Keywords: UHRF1, Cervical squamous cell carcinoma, CaSki cell line, Proliferation, Apoptosis
Background
Cervical cancer is the third most commonly diagnosed gynecologic cancer and the fourth major cause of death-related cancer in females worldwide, accounting for 9 % of the total new diagnoses and 8 % of the total cancer-associated deaths among females in 2008 [1]. In China, there were 87,982 new patients diagnosed as cervical cancer and 23,375 deaths in 2011, and this disease has become one of the heaviest health burdens among Chinese women [2]. The major cause of cervical cancer refers to persistent human papillomavirus (HPV) infection, which is detected in 99 % of patients with cervical tumors [3]. Interestingly, cervical cancer develops in a multi-step process that implicates the transformation of normal cervical epithelium into preneoplastic cervical intraepithelial neoplasia (CIN) that ultimately progress to invasive cervical cancer cells [4]. Accounting for 70 ~ 80 % of cervical cancers, cervical squamous cell carcinoma (CSCC) consists of cells which are recognizably squamous but different from each other in term of growth pattern or cytological morphology [3]. The latest study reported there is no apparent symptom of early cervical cancer, while locally advanced disease may result in abnormal vaginal bleeding, pelvic pain, and dyspareunia [3]. Clearly, an improved understanding of the gene or molecular mechanisms via which pre-invasive lesions have the capability of invading the cervical stroma and eventually metastasis would exert significantly clinical influence.

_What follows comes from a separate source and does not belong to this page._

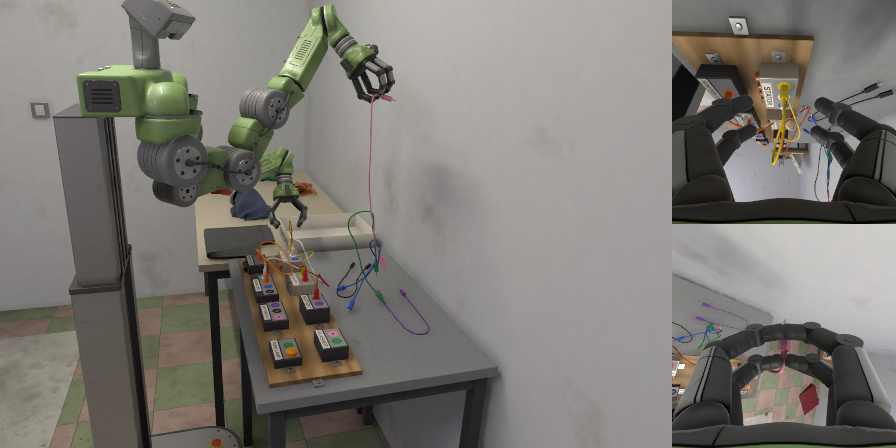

UHRF1 [ubiquitin-like, containing plant homeodomain (PHD) and really interesting new gene (RING) finger domains 1], also known as ICBP90 or Np95, is a member of UHRF family and encode a 95-kDa nuclear protein of 793 amino acids, with a single open reading frame (ORF) [5]. It contains an N-terminal ubiquitylation-like domain, PHD, a SRA (SET and RING-associated) domain and a RING finger motif domain [6]. During the recent years, UHRF1 has received great concerns as a novel diagnostic marker of cancer [7]. UHRF1 is featured by a SRA domain (Set and Ring Associated) only found in the UHRF family, and up-regulation of UHRF1 has been observed in a variety of cancers, such as lung cancer and bladder cancer [8, 9]. Also, previous studies demonstrated that the expression level of UHRF1 is closely associated with clinical stage, metastatic and prognostic of bladder cancer and lung cancer [7, 9]. Furthermore, over-expression of UHRF1 is shown to contribute to worse survival of laryngeal squamous cell carcinoma (LSCC) and serve as an independent prognostic factor of LSCC [10]. Therefore, the present study aims at exploring the effects of silent UHRF1 on proliferation and apoptosis of human CSCC Caski cells and to further study the related mechanism of cell apoptosis.
Methods
Tissue collection and cell culture
A total of 47 cases of CSCC tissues and 40 cases of normal cervical tissues resected from benign tumors were collected from Harbin Medical University Cancer Hospital from June 2013 to December 2015. The normal tissues were classified as the Control group and the CSCC tissues were as the CSCC group. The CSCC cell lines CaSki were obtained from cell bank of Chinese Academy of Sciences. The cells were cultured in 90 % RPMI1640 (Gibco BRL Co. Led., New York, USA) and 10 % Fetal bovine serum (FBS) (Gibco BRL Life Technologies Inc., Grand Island, New York, USA). UHRF1 siRNA and control siRNA were purchased from Santa Cruz (sc-76805, Santa Cruz Biotechnology Inc., Santa Cruz, CA, USA). When the cells merged to 50 %, lentivirus diluted by medium solution were added for transfection. After 24 h, the virus was aspirated and normal solution was replaced. The cells were classified into 3 groups: the Blank group (CaSki cells untransfected), the negative control (NC) group (CaSki cells transfected with control siRNA) and the UHRF1 Silence group (CaSki cells transfected with UHRF1 siRNA).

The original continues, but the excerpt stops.